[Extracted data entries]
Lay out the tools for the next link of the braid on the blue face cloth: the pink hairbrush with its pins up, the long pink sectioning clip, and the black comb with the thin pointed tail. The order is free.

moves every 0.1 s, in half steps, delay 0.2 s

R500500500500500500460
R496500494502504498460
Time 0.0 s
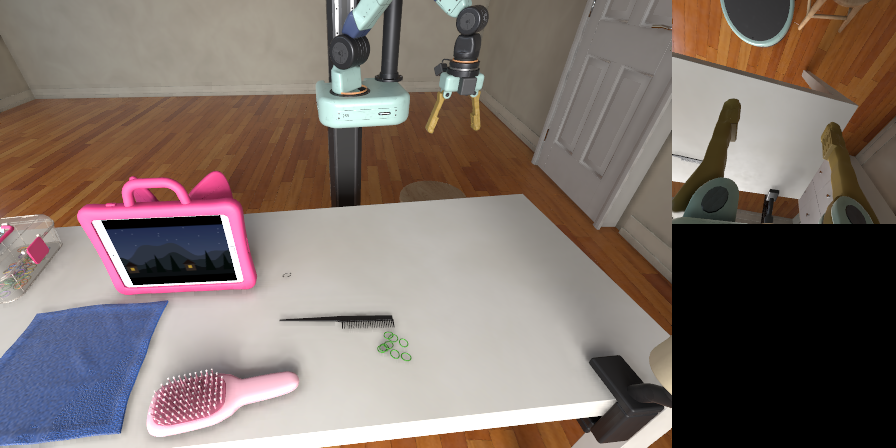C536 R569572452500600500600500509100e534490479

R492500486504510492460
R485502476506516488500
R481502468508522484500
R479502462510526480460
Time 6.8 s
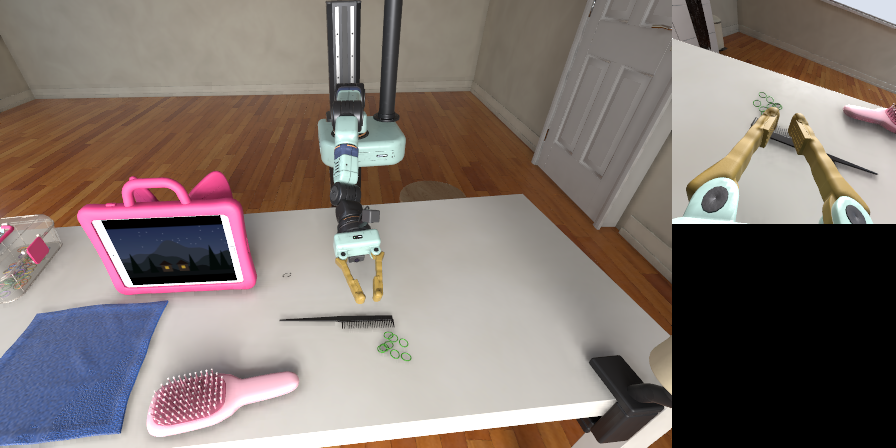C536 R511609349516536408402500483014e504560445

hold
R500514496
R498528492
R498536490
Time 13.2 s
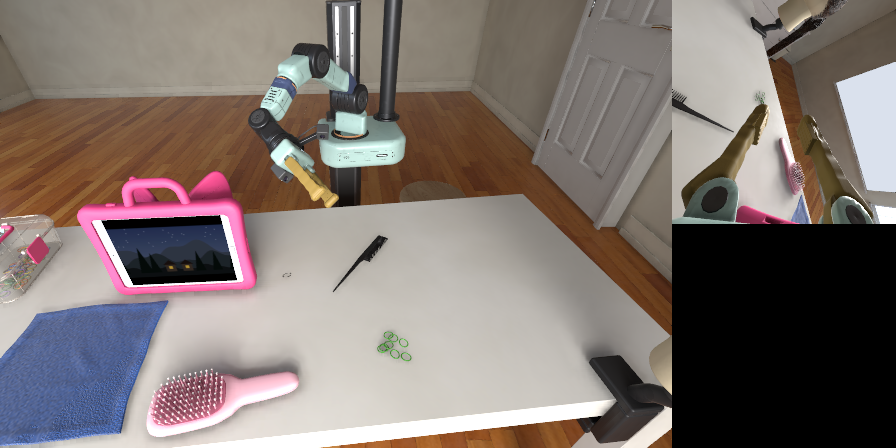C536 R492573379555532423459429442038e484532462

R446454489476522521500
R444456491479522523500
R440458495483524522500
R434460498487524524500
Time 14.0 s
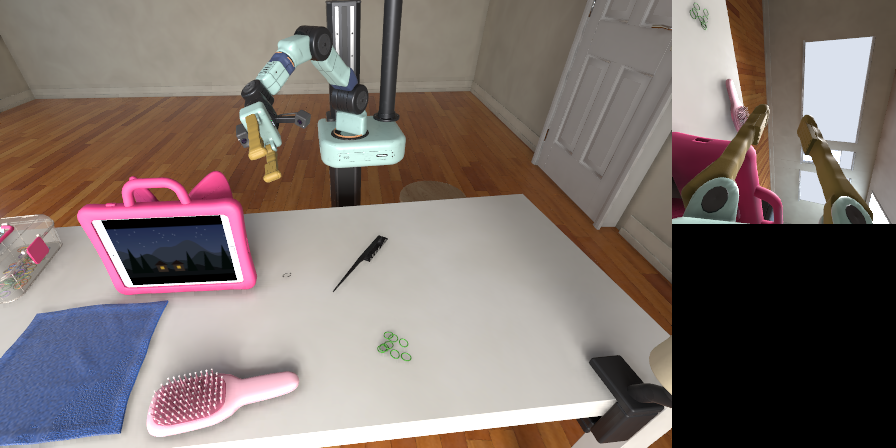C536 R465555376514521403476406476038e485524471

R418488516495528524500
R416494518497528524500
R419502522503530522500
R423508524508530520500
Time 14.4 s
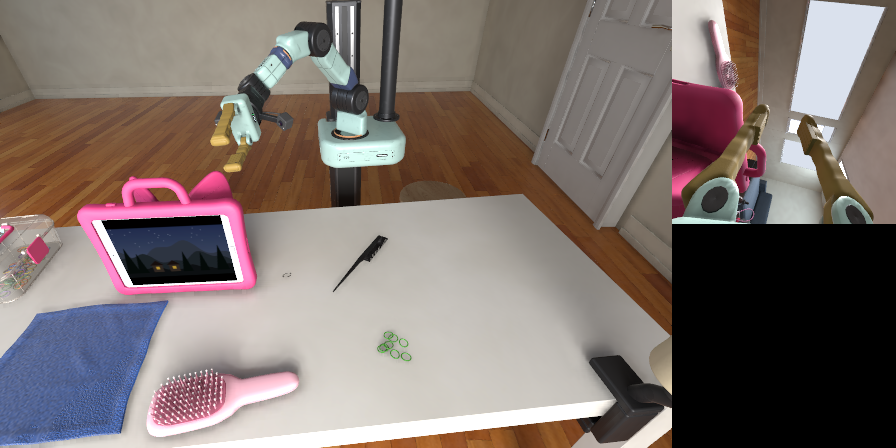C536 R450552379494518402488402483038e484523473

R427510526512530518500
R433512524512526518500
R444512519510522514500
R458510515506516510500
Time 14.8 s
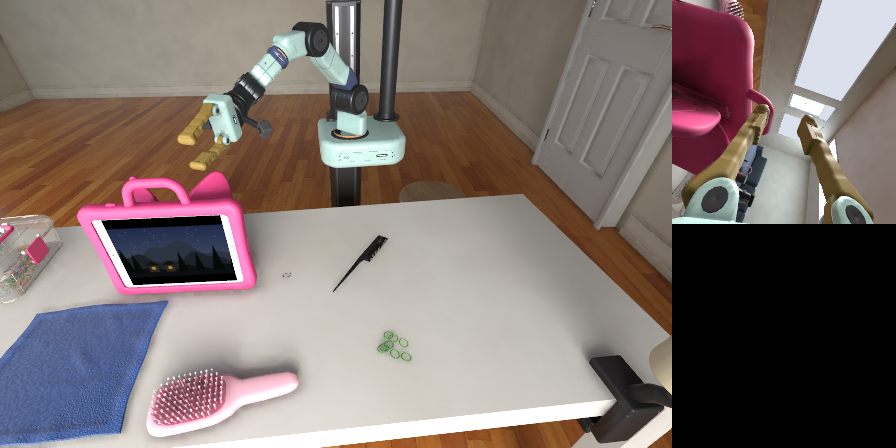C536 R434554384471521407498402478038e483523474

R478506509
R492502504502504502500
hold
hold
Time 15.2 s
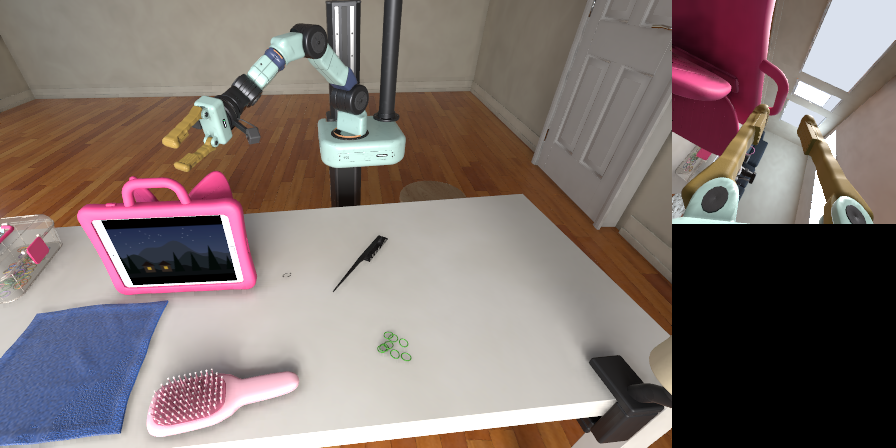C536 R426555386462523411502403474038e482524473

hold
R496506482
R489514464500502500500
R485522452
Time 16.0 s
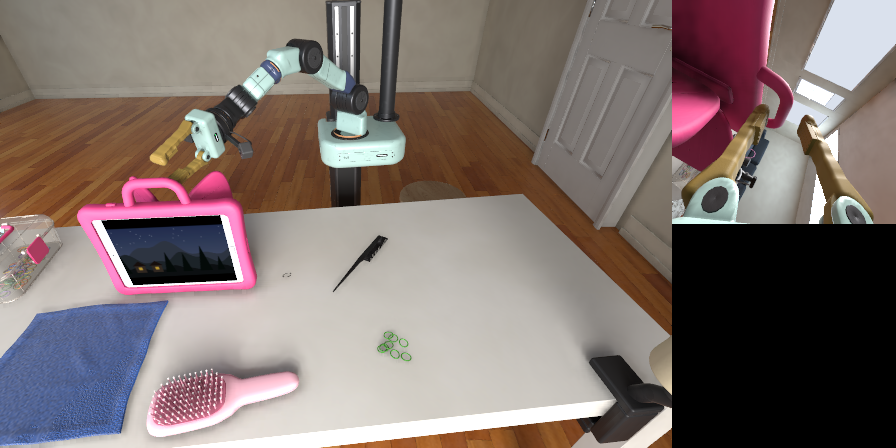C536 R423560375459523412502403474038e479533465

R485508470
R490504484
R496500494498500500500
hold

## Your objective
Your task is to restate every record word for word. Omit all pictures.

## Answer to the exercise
Lay out the tools for the next link of the braid on the blue face cloth: the pink hairbrush with its pins up, the long pink sectioning clip, and the black comb with the thin pointed tail. The order is free.

moves every 0.1 s, in half steps, delay 0.2 s

R500500500500500500460
R496500494502504498460
Time 0.0 s
C536 R569572452500600500600500509100e534490479

R492500486504510492460
R485502476506516488500
R481502468508522484500
R479502462510526480460
Time 6.8 s
C536 R511609349516536408402500483014e504560445

hold
R500514496
R498528492
R498536490
Time 13.2 s
C536 R492573379555532423459429442038e484532462

R446454489476522521500
R444456491479522523500
R440458495483524522500
R434460498487524524500
Time 14.0 s
C536 R465555376514521403476406476038e485524471

R418488516495528524500
R416494518497528524500
R419502522503530522500
R423508524508530520500
Time 14.4 s
C536 R450552379494518402488402483038e484523473

R427510526512530518500
R433512524512526518500
R444512519510522514500
R458510515506516510500
Time 14.8 s
C536 R434554384471521407498402478038e483523474

R478506509
R492502504502504502500
hold
hold
Time 15.2 s
C536 R426555386462523411502403474038e482524473

hold
R496506482
R489514464500502500500
R485522452
Time 16.0 s
C536 R423560375459523412502403474038e479533465

R485508470
R490504484
R496500494498500500500
hold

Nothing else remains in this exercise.